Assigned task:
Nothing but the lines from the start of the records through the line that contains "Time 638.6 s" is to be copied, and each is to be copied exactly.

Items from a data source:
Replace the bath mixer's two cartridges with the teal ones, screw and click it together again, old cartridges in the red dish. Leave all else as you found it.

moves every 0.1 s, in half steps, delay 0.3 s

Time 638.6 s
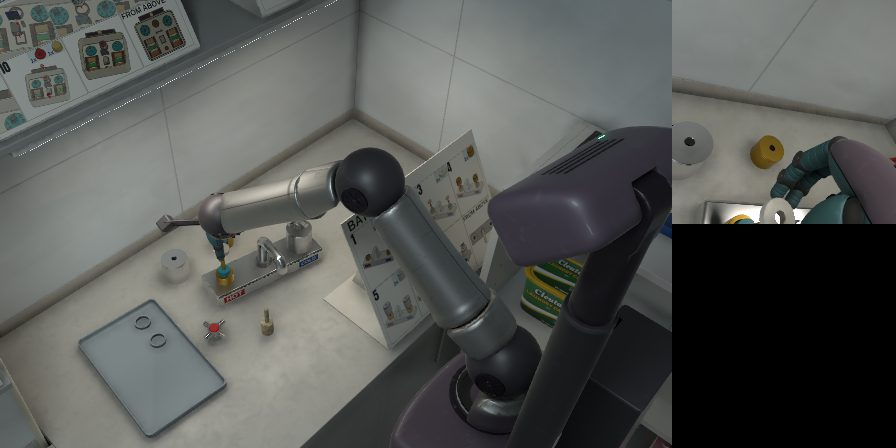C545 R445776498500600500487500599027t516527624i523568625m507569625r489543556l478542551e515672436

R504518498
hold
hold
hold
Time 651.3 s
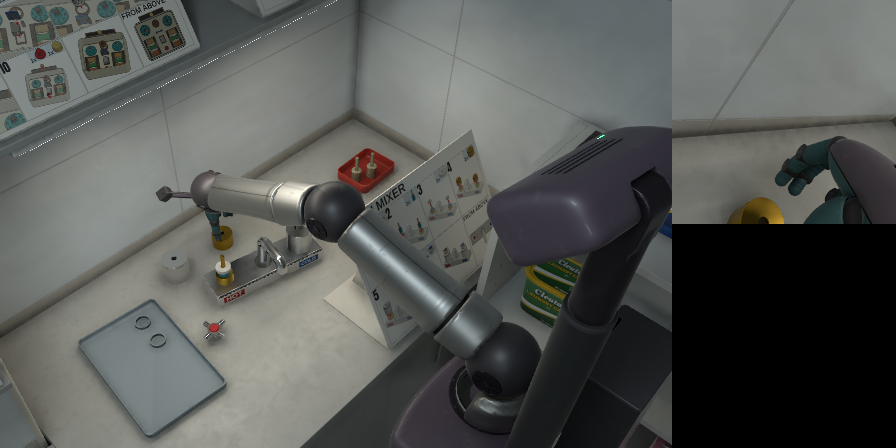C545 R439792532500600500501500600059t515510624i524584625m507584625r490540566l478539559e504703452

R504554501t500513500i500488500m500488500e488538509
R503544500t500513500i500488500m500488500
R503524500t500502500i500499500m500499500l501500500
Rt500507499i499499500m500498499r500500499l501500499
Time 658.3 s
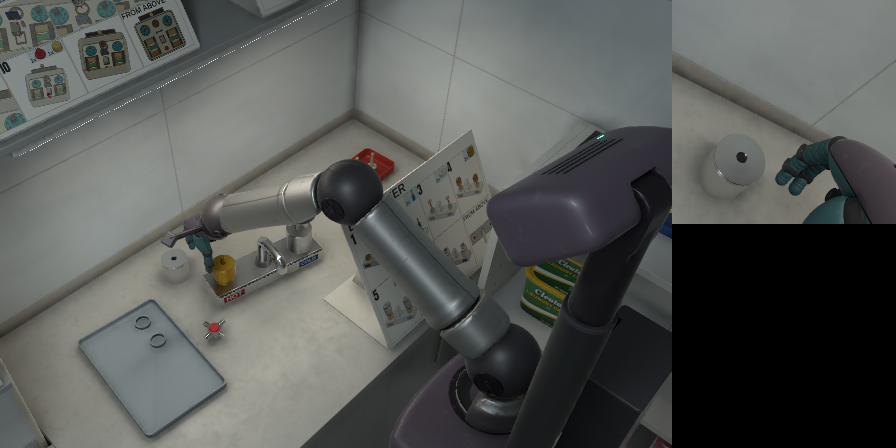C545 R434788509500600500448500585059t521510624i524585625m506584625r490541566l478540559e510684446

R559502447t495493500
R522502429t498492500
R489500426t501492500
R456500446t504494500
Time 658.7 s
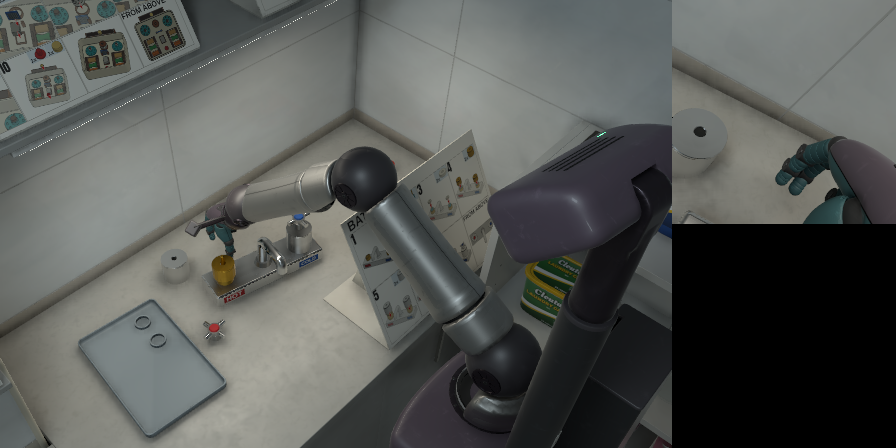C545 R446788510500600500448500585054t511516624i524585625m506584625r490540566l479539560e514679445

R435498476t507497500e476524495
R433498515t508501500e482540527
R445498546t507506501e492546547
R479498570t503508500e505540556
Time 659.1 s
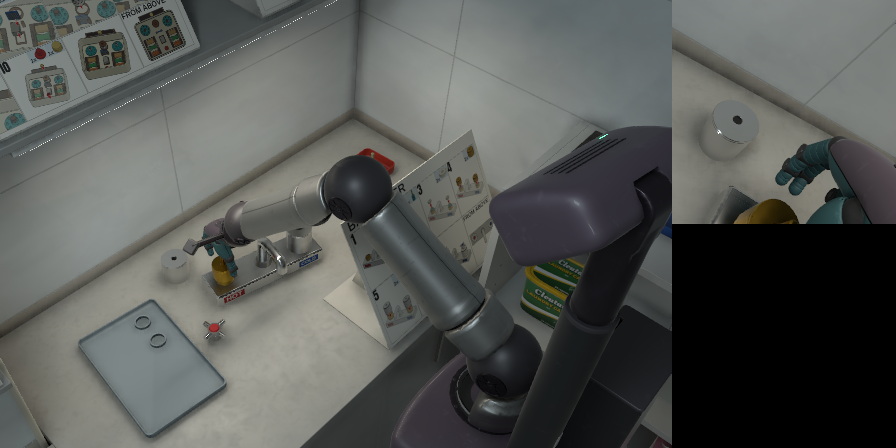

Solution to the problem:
Replace the bath mixer's two cartridges with the teal ones, screw and click it together again, old cartridges in the red dish. Leave all else as you found it.

moves every 0.1 s, in half steps, delay 0.3 s

Time 638.6 s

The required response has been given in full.